MERS Clinical Features

MERS Clinical Features
Updated Mar. 18, 2024

Clinical Presentation

Middle East Respiratory Syndrome (MERS) is caused by Middle East Respiratory Syndrome Coronavirus (MERS-CoV). A wide clinical spectrum of illness in patients with MERS has been reported. People with MERS-CoV infection range from being asymptomatic to having severe acute respiratory illness resulting in death, with most reported cases having more severe illness.

Although MERS cases have been reported among children and adults of all ages (range 0 to 109 years), most reported MERS cases have been in older adults. Most hospitalized MERS-CoV patients have had pre-existing medical conditions that likely increased their risk for severe illness. Among global cases reported to date, the mortality rate of MERS cases reported to World Health Organization (WHO) is approximately 35%.

Common signs and symptoms of MERS include:

  • fever
  • dyspnea
  • non-productive cough
  • chills/rigors
  • headache
  • myalgia

Other signs and symptoms can include sore throat, coryza, productive cough, dizziness, nausea and vomiting, diarrhea, and abdominal pain.

Chest radiographic findings might include unilateral or bilateral patchy densities or opacities, interstitial infiltrates, consolidation, or pleural effusions.

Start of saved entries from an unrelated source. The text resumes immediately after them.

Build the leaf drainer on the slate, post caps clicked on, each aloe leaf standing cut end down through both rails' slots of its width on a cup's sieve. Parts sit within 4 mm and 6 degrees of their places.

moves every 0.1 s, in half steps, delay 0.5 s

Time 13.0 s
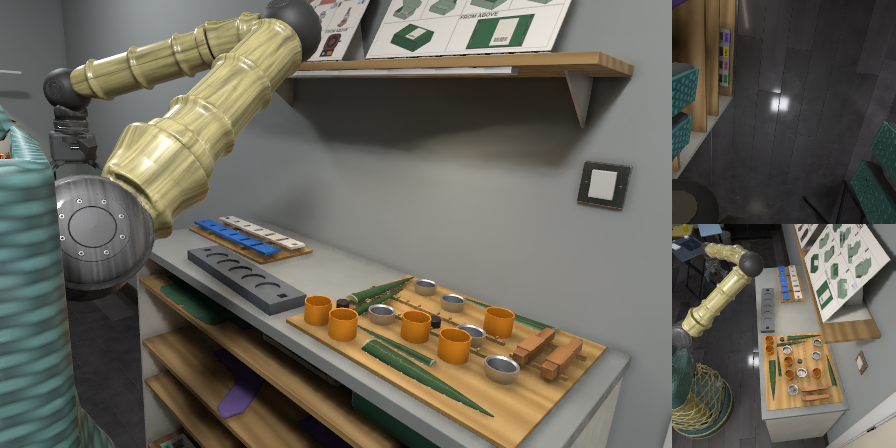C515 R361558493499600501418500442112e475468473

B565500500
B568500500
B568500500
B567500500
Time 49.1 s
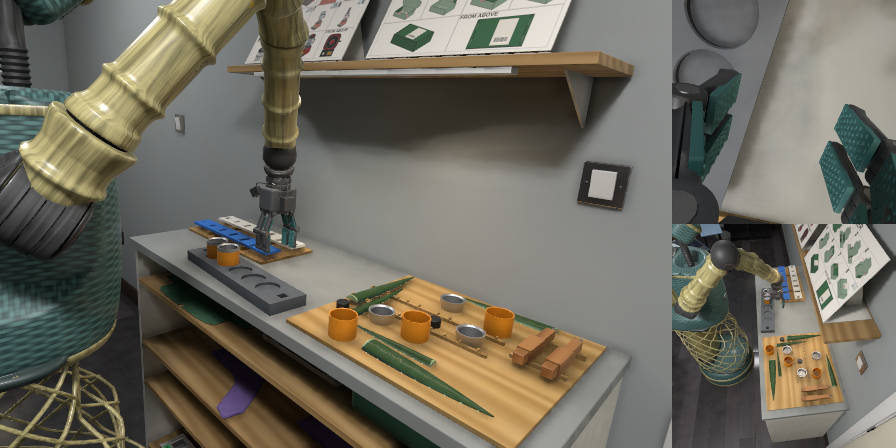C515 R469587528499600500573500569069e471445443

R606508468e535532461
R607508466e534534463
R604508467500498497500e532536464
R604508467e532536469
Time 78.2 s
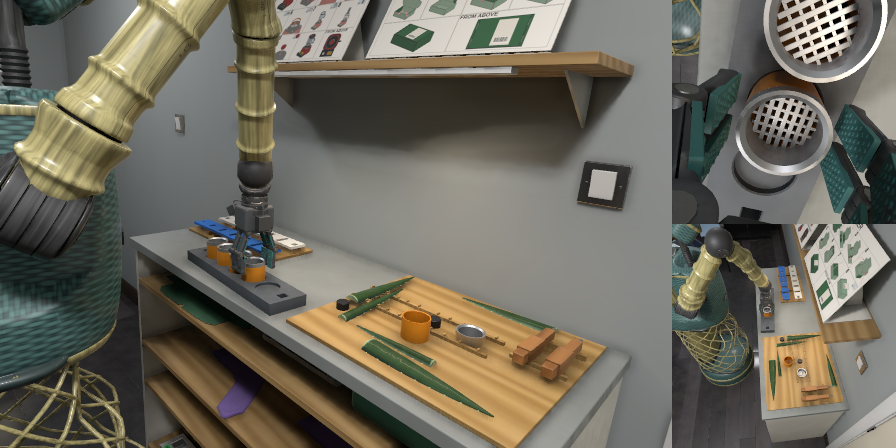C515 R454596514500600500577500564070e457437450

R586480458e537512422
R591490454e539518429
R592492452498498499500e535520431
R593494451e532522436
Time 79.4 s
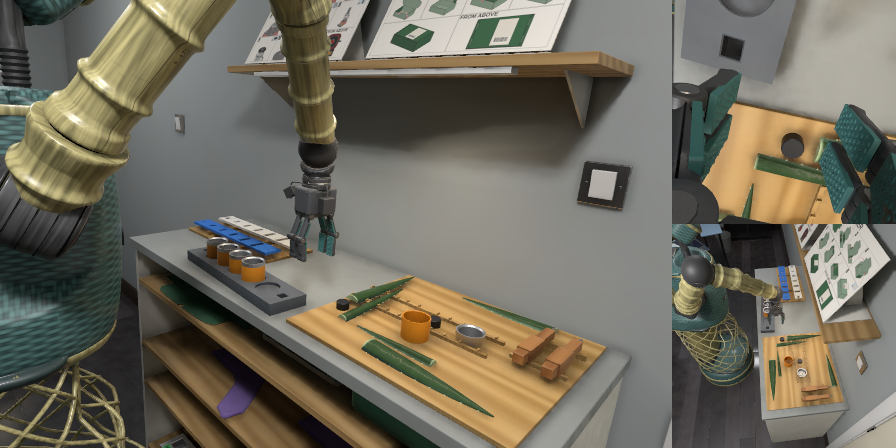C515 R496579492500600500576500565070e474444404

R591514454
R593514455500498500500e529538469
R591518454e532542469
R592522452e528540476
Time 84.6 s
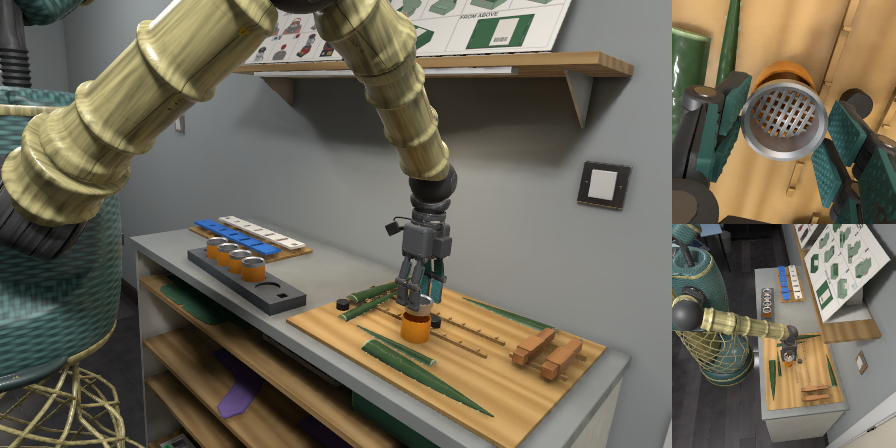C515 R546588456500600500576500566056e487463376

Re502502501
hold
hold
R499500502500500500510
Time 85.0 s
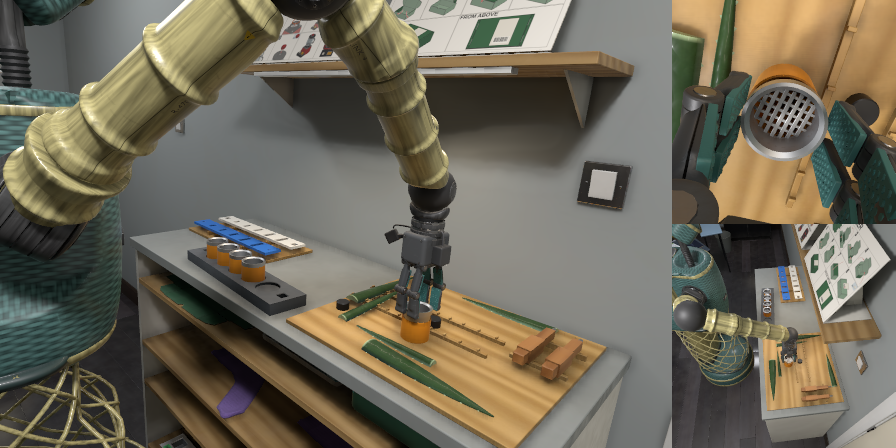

Patients who require admission to an intensive care unit (ICU) often have a history of a febrile upper respiratory tract illness, and they might exhibit rapid progression to pneumonia (i.e., within a week of illness onset). Rapidly progressive pneumonitis, acute respiratory distress syndrome (ARDS), refractory hypoxemia, respiratory failure, and extrapulmonary complications, including acute kidney injury, hypotension, hepatitis, and septic shock, have been reported.

Clinical Course

Most patients develop symptoms approximately 5 days after an exposure to an infected person or camel, but the incubation period can range from 2 to 14 days.

In hospitalized MERS patients, the median time from the onset of symptoms to a person’s hospitalization is approximately 4 days.

In critically ill patients, the median time from onset to ICU admission is approximately 5 days, and median time from onset to death is approximately 12 days.

Laboratory Findings

Laboratory findings at admission can vary, but can include leukopenia, lymphopenia, thrombocytopenia, and elevated lactate dehydrogenase levels. Co-infection with other respiratory viruses and with community-acquired bacteria at hospital admission have been reported. MERS-CoV can be detected with higher viral load and for a longer duration in the lower respiratory tract compared with the upper respiratory tract.

Duration of MERS-CoV shedding in the respiratory tract is typically longer in more severely ill patients than mildly ill patients. It has been reported that evidence of MERS-CoV RNA has been detected in survivors for a month or more after onset, and culturable virus has been detected up to 25 days after onset. Limited data are available on the duration of extrapulmonary MERS-CoV shedding.

Also see Interim Guidance for Collecting, Handling and Testing Clinical Specimens.

Clinical Management and Treatment

There is currently no specific treatment for MERS-CoV infection. Clinical management includes supportive management of signs, symptoms, and complications. Implementation of recommended infection prevention and control measures is very important.